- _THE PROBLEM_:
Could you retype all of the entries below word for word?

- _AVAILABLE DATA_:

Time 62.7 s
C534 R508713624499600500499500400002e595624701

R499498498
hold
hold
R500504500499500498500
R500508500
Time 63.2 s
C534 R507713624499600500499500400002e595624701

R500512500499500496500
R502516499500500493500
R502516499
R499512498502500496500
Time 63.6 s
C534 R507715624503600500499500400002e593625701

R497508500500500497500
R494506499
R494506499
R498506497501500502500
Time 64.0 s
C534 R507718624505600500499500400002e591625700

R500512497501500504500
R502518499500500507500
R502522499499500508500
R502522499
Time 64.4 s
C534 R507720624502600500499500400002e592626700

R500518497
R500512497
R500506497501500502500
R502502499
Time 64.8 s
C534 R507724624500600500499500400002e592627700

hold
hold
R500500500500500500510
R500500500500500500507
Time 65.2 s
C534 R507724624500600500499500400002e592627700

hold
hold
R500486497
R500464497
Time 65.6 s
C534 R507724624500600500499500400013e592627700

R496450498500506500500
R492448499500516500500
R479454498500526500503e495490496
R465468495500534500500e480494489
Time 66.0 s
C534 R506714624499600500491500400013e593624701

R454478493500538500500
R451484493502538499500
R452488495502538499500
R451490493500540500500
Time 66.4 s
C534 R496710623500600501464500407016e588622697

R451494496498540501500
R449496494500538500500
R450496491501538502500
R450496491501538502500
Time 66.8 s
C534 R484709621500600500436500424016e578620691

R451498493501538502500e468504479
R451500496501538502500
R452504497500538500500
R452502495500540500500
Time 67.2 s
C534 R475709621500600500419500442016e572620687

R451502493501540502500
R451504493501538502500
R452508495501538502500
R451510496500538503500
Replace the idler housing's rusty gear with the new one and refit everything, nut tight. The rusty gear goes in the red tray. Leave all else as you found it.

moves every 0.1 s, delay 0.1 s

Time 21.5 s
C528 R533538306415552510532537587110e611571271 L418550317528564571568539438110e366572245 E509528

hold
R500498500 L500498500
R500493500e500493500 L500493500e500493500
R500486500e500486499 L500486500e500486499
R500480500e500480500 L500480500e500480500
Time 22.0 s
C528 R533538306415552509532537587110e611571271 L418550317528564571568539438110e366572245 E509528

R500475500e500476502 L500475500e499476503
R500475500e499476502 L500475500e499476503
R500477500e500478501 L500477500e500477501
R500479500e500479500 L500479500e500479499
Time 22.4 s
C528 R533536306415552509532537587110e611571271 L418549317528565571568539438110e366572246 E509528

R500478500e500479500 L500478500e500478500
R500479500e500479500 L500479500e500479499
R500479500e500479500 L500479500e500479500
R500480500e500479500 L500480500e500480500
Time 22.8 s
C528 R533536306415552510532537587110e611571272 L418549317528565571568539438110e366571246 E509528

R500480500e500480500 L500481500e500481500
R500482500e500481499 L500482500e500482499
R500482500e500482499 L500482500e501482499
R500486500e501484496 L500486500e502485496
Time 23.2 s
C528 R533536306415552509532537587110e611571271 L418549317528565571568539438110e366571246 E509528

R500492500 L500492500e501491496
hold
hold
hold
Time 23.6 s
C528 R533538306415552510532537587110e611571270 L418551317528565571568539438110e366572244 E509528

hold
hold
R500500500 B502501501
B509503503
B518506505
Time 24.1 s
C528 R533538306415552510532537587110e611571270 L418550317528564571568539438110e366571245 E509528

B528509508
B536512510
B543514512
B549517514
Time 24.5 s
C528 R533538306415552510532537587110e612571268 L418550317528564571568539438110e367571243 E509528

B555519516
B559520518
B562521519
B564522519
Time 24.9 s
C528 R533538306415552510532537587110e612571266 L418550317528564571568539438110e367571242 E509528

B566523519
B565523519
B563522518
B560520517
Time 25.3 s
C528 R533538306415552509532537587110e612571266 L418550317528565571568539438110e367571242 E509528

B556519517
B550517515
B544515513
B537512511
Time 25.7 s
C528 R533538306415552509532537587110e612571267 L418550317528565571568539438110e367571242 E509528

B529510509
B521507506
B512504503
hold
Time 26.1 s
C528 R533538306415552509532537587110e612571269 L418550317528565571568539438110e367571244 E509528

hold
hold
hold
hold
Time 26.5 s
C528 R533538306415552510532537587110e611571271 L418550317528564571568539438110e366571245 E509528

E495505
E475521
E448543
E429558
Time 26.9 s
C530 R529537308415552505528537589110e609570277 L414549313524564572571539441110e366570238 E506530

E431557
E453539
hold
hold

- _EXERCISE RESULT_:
Time 62.7 s
C534 R508713624499600500499500400002e595624701

R499498498
hold
hold
R500504500499500498500
R500508500
Time 63.2 s
C534 R507713624499600500499500400002e595624701

R500512500499500496500
R502516499500500493500
R502516499
R499512498502500496500
Time 63.6 s
C534 R507715624503600500499500400002e593625701

R497508500500500497500
R494506499
R494506499
R498506497501500502500
Time 64.0 s
C534 R507718624505600500499500400002e591625700

R500512497501500504500
R502518499500500507500
R502522499499500508500
R502522499
Time 64.4 s
C534 R507720624502600500499500400002e592626700

R500518497
R500512497
R500506497501500502500
R502502499
Time 64.8 s
C534 R507724624500600500499500400002e592627700

hold
hold
R500500500500500500510
R500500500500500500507
Time 65.2 s
C534 R507724624500600500499500400002e592627700

hold
hold
R500486497
R500464497
Time 65.6 s
C534 R507724624500600500499500400013e592627700

R496450498500506500500
R492448499500516500500
R479454498500526500503e495490496
R465468495500534500500e480494489
Time 66.0 s
C534 R506714624499600500491500400013e593624701

R454478493500538500500
R451484493502538499500
R452488495502538499500
R451490493500540500500
Time 66.4 s
C534 R496710623500600501464500407016e588622697

R451494496498540501500
R449496494500538500500
R450496491501538502500
R450496491501538502500
Time 66.8 s
C534 R484709621500600500436500424016e578620691

R451498493501538502500e468504479
R451500496501538502500
R452504497500538500500
R452502495500540500500
Time 67.2 s
C534 R475709621500600500419500442016e572620687

R451502493501540502500
R451504493501538502500
R452508495501538502500
R451510496500538503500
Replace the idler housing's rusty gear with the new one and refit everything, nut tight. The rusty gear goes in the red tray. Leave all else as you found it.

moves every 0.1 s, delay 0.1 s

Time 21.5 s
C528 R533538306415552510532537587110e611571271 L418550317528564571568539438110e366572245 E509528

hold
R500498500 L500498500
R500493500e500493500 L500493500e500493500
R500486500e500486499 L500486500e500486499
R500480500e500480500 L500480500e500480500
Time 22.0 s
C528 R533538306415552509532537587110e611571271 L418550317528564571568539438110e366572245 E509528

R500475500e500476502 L500475500e499476503
R500475500e499476502 L500475500e499476503
R500477500e500478501 L500477500e500477501
R500479500e500479500 L500479500e500479499
Time 22.4 s
C528 R533536306415552509532537587110e611571271 L418549317528565571568539438110e366572246 E509528

R500478500e500479500 L500478500e500478500
R500479500e500479500 L500479500e500479499
R500479500e500479500 L500479500e500479500
R500480500e500479500 L500480500e500480500
Time 22.8 s
C528 R533536306415552510532537587110e611571272 L418549317528565571568539438110e366571246 E509528

R500480500e500480500 L500481500e500481500
R500482500e500481499 L500482500e500482499
R500482500e500482499 L500482500e501482499
R500486500e501484496 L500486500e502485496
Time 23.2 s
C528 R533536306415552509532537587110e611571271 L418549317528565571568539438110e366571246 E509528

R500492500 L500492500e501491496
hold
hold
hold
Time 23.6 s
C528 R533538306415552510532537587110e611571270 L418551317528565571568539438110e366572244 E509528

hold
hold
R500500500 B502501501
B509503503
B518506505
Time 24.1 s
C528 R533538306415552510532537587110e611571270 L418550317528564571568539438110e366571245 E509528

B528509508
B536512510
B543514512
B549517514
Time 24.5 s
C528 R533538306415552510532537587110e612571268 L418550317528564571568539438110e367571243 E509528

B555519516
B559520518
B562521519
B564522519
Time 24.9 s
C528 R533538306415552510532537587110e612571266 L418550317528564571568539438110e367571242 E509528

B566523519
B565523519
B563522518
B560520517
Time 25.3 s
C528 R533538306415552509532537587110e612571266 L418550317528565571568539438110e367571242 E509528

B556519517
B550517515
B544515513
B537512511
Time 25.7 s
C528 R533538306415552509532537587110e612571267 L418550317528565571568539438110e367571242 E509528

B529510509
B521507506
B512504503
hold
Time 26.1 s
C528 R533538306415552509532537587110e612571269 L418550317528565571568539438110e367571244 E509528

hold
hold
hold
hold
Time 26.5 s
C528 R533538306415552510532537587110e611571271 L418550317528564571568539438110e366571245 E509528

E495505
E475521
E448543
E429558
Time 26.9 s
C530 R529537308415552505528537589110e609570277 L414549313524564572571539441110e366570238 E506530

E431557
E453539
hold
hold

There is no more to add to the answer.